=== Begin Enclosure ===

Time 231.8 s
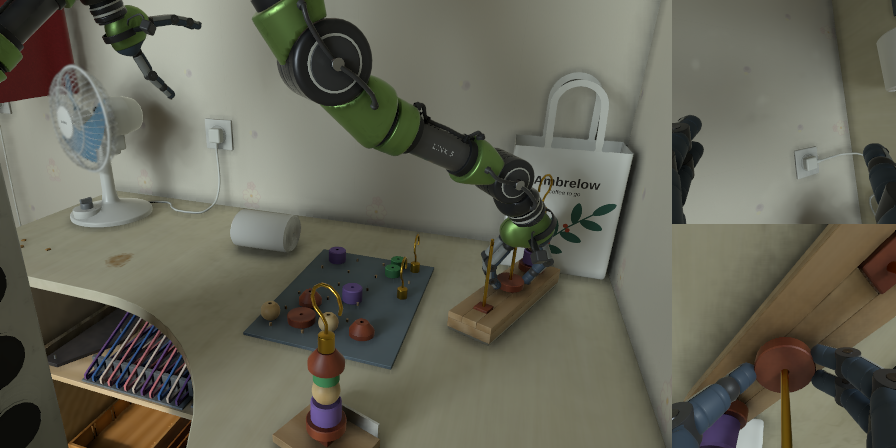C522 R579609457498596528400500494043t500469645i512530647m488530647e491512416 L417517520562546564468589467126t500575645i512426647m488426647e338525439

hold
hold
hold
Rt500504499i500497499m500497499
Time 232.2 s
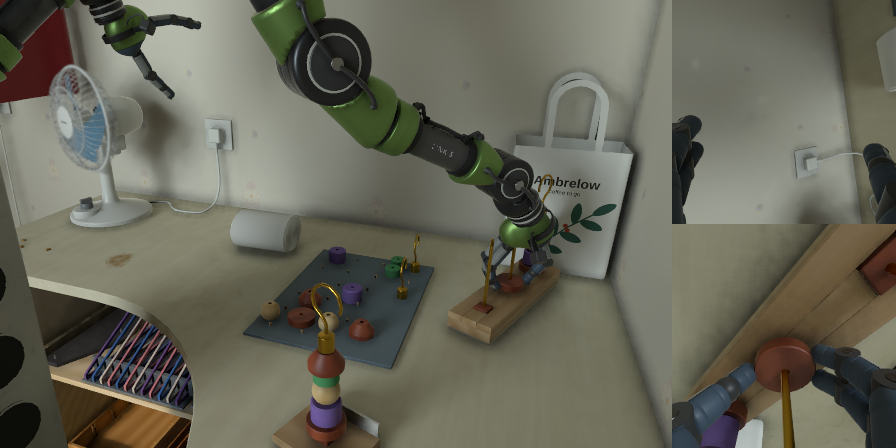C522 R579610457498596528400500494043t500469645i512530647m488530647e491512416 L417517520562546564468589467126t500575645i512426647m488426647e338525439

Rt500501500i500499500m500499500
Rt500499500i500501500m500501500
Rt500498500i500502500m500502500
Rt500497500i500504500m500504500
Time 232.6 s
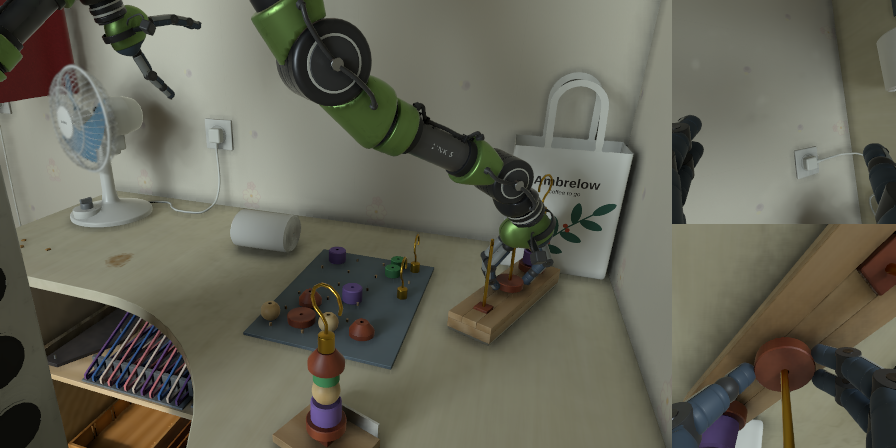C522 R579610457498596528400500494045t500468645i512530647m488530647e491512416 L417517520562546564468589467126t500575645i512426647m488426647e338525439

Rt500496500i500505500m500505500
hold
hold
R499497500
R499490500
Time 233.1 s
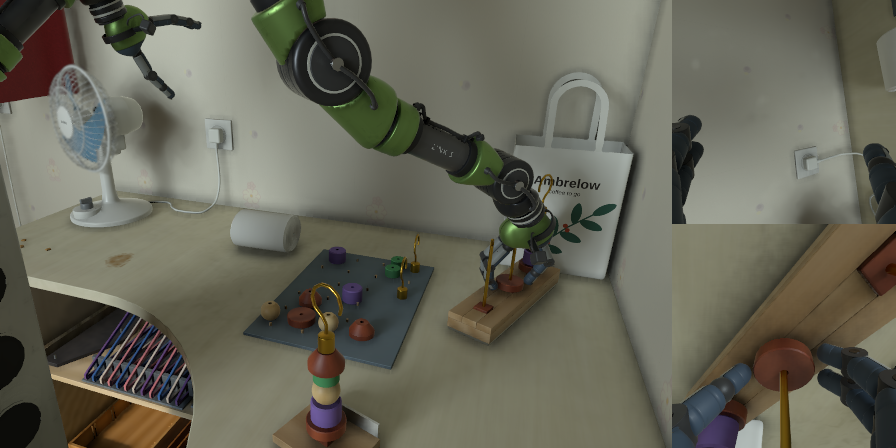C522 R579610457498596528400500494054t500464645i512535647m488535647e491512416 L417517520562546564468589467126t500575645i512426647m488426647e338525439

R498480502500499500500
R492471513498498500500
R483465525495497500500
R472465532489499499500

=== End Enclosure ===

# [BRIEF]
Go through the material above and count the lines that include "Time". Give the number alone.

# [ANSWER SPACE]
4